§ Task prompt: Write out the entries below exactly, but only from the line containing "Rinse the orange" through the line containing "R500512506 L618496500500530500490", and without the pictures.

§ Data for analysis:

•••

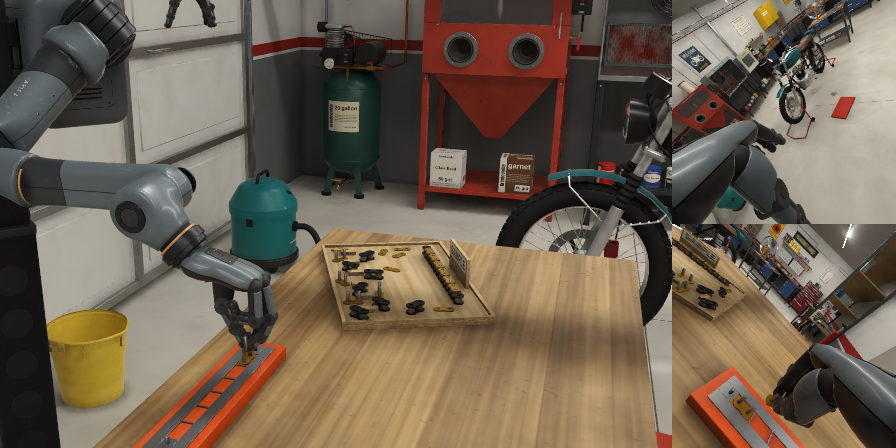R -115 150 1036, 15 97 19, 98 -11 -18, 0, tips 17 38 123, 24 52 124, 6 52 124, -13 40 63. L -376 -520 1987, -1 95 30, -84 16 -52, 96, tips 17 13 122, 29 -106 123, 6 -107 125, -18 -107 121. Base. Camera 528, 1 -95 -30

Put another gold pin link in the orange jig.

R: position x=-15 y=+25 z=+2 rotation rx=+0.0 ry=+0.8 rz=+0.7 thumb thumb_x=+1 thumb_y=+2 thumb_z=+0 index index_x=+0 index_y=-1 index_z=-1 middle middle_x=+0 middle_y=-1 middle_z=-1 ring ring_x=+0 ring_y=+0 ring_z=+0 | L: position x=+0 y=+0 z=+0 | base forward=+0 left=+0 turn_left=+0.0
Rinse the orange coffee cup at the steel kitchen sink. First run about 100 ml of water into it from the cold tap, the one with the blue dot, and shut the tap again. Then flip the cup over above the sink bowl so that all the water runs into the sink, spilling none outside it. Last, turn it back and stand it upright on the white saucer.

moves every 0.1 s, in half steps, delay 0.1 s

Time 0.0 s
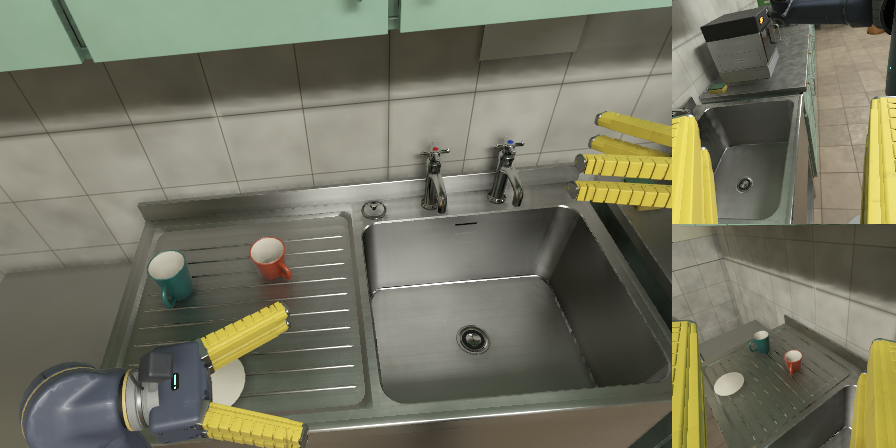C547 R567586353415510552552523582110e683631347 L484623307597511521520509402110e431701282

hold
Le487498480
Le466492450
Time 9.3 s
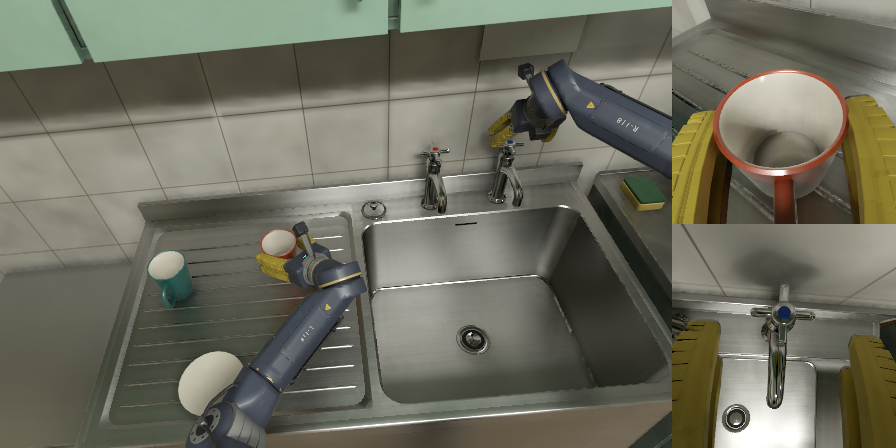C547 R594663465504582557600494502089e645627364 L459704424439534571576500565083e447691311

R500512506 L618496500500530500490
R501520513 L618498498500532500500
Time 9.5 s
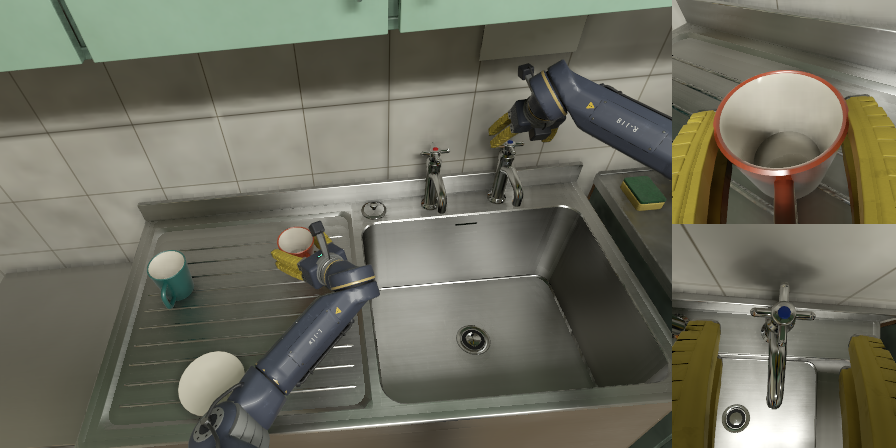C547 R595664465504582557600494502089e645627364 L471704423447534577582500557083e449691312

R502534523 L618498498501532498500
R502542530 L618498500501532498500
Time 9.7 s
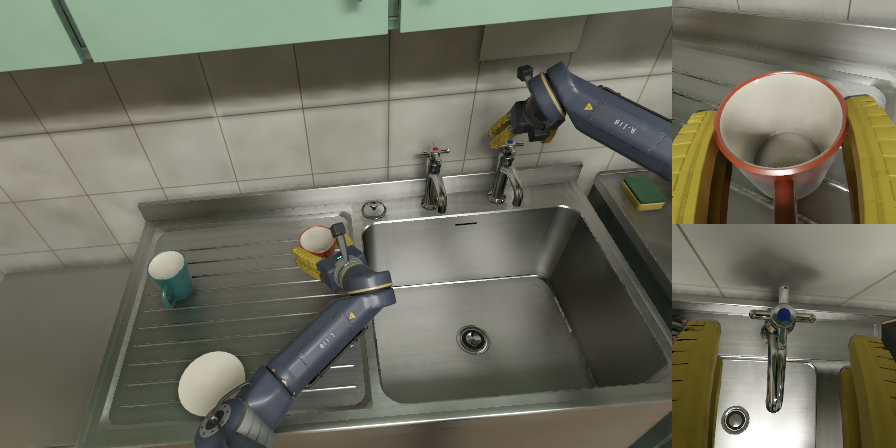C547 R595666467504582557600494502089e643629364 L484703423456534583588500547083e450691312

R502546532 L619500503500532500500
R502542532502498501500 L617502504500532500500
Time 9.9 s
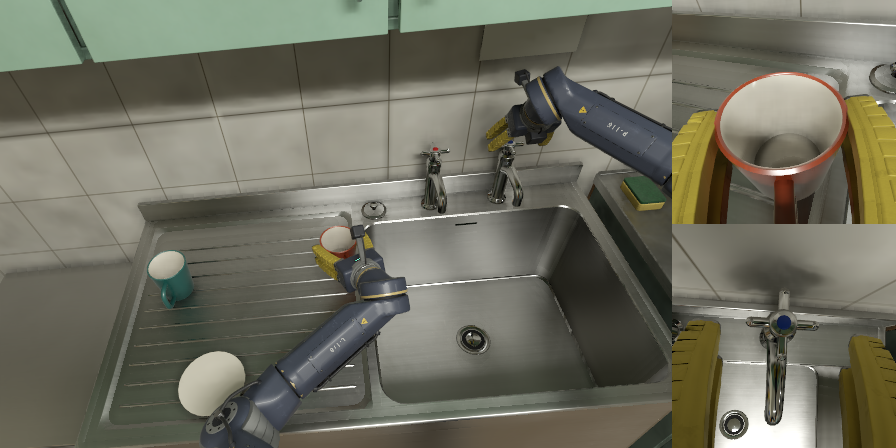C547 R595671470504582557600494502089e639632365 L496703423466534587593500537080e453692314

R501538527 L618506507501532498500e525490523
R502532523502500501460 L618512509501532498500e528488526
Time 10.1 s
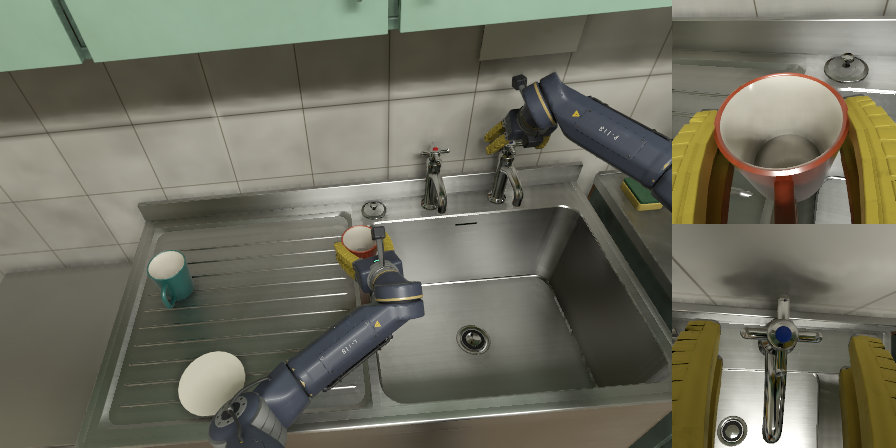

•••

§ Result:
Rinse the orange coffee cup at the steel kitchen sink. First run about 100 ml of water into it from the cold tap, the one with the blue dot, and shut the tap again. Then flip the cup over above the sink bowl so that all the water runs into the sink, spilling none outside it. Last, turn it back and stand it upright on the white saucer.

moves every 0.1 s, in half steps, delay 0.1 s

Time 0.0 s
C547 R567586353415510552552523582110e683631347 L484623307597511521520509402110e431701282

hold
Le487498480
Le466492450
Time 9.3 s
C547 R594663465504582557600494502089e645627364 L459704424439534571576500565083e447691311

R500512506 L618496500500530500490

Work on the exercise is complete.